The current literature lacks information related to the assessment of the body composition of patients with PCOS. Available studies reported various methods (ultrasound, bioimpedance analysis, MRI, densitometry), which was reflected in the ambiguity of the results. Some studies indicate an increase in the percentage of total adipose tissue, the amount of adipose tissue in the abdominal region, or an increase in the trunk-to-leg fat ratio in patients with PCOS compared with the control group [24–28]. However, there is a study in which densitometry did not reveal differences in body composition [29].
In our study, overweight and obesity determined by BMI were observed only in 48/129 (37.2%) patients. In comparison, an excess of total adipose tissue by densitometry was diagnosed two times more often [95/129 (73.6%)] patients, of which 65/95 (68.4%) had visceral obesity. This indicates that the BMI does not sufficiently reflect the excess adipose tissue, which causes various metabolic disorders.
The study of the metabolic status of the patients showed that patients with a BMI <25 kg/m2 had a high incidence of metabolic disorders. The rates of IR and hyperinsulinemia with normal BMI were 16/81 (19.8%) and 19/81 (23.5%) and did not differ from those in the overweight group [(10/29 (34.5%), p=0.110 and 11/29 (37.9%,), p = 0.134)]. IGT incidence also did not differ significantly between normal and overweight [(8/81 (9.9%) and 6/29 (20.7%), respectively, p=0.134)].
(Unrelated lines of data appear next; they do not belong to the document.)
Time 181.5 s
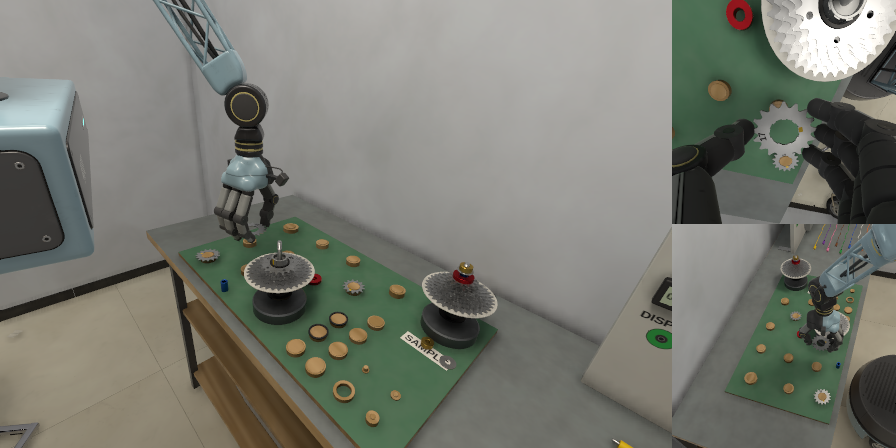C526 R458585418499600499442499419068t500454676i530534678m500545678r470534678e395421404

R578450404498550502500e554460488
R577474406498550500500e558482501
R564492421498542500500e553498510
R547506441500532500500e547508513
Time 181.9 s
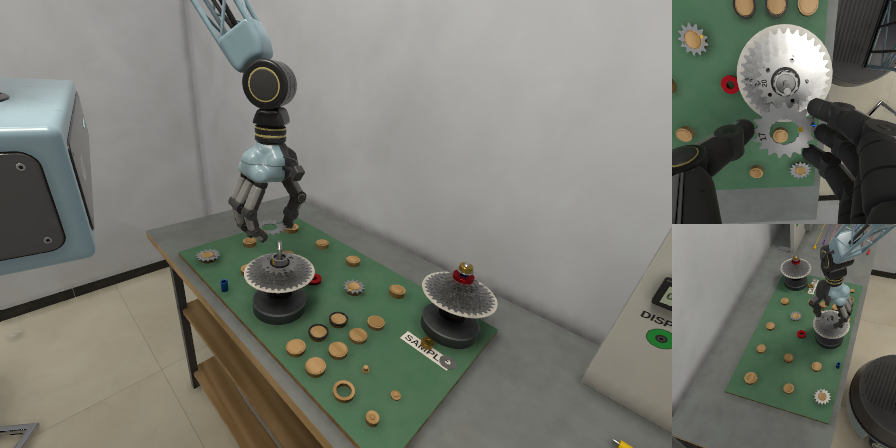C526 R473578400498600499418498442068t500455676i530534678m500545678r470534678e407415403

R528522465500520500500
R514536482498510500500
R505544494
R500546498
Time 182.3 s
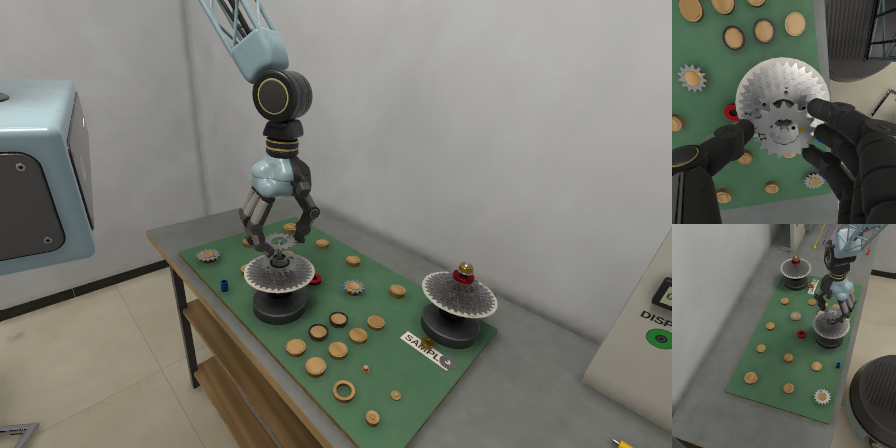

It is known that the leading risk factor for the development of IR is an excess of adipose tissue, which can also be observed at normal body weight [30, 31]. In 1981, Ruderman et al. identified a cohort of patients with metabolic disorders at normal BMI and proposed the term "metabolically obese normal weight" [12]. To date, there are no diagnostic criteria for this condition; most of these patients have IR and excess adipose tissue [30].
Densitometry findings showed that 46/81 (56.8%) patients with normal BMI had an excess of total adipose tissue. The mean percentage of total adipose tissue was 35.4 (6.9)%, lower than in the study by Hestiantoro A. et al., where it reached 39.38%. However, it should be noted that this study included patients with a higher BMI [(29.1 (5.1) kg/m2 vs. 23.8 (4.8) kg/m2)] [32]. Our results are consistent with other studies, reporting that the amount of adipose tissue in patients with PCOS is more significant than among healthy women with the same anthropometric parameters [33, 34]. However, in a study by Carmina et al., no increase in total adipose tissue was found in PCOS patients with normal body weight. In contrast, they had excess trunk adipose tissue associated with IR in 30% of cases [27]. Similarly, in the present study, in patients with latent obesity, IR was detected in 15/46 (32.6%) cases, IGT in 8/46 (17.4%) hyperinsulinemia and dyslipidemia in 14/46 (30, 4%), which indicates an adverse effect of excess adipose tissue on the metabolic profile. It should be noted that these indicators did not significantly differ from those in patients with overweight. In contrast, in the absence of latent obesity, IGT was detected only in 1 out of 35 (2.9%) of them, and IR and dyslipidemia occurred 3–4 times less often. This confirms the importance of ATV in comparison with BMI for the diagnosis of metabolic disorders. At the same time, the clinical guidelines for PCOS indicate the need for an oral glucose tolerance test and assessment of the lipid profile only in patients with a BMI ≥25 kg/m2 [35]. The presence of metabolic disorders in every third patient with latent obesity gives grounds for discussion and possible revision of this position to identify these conditions timely.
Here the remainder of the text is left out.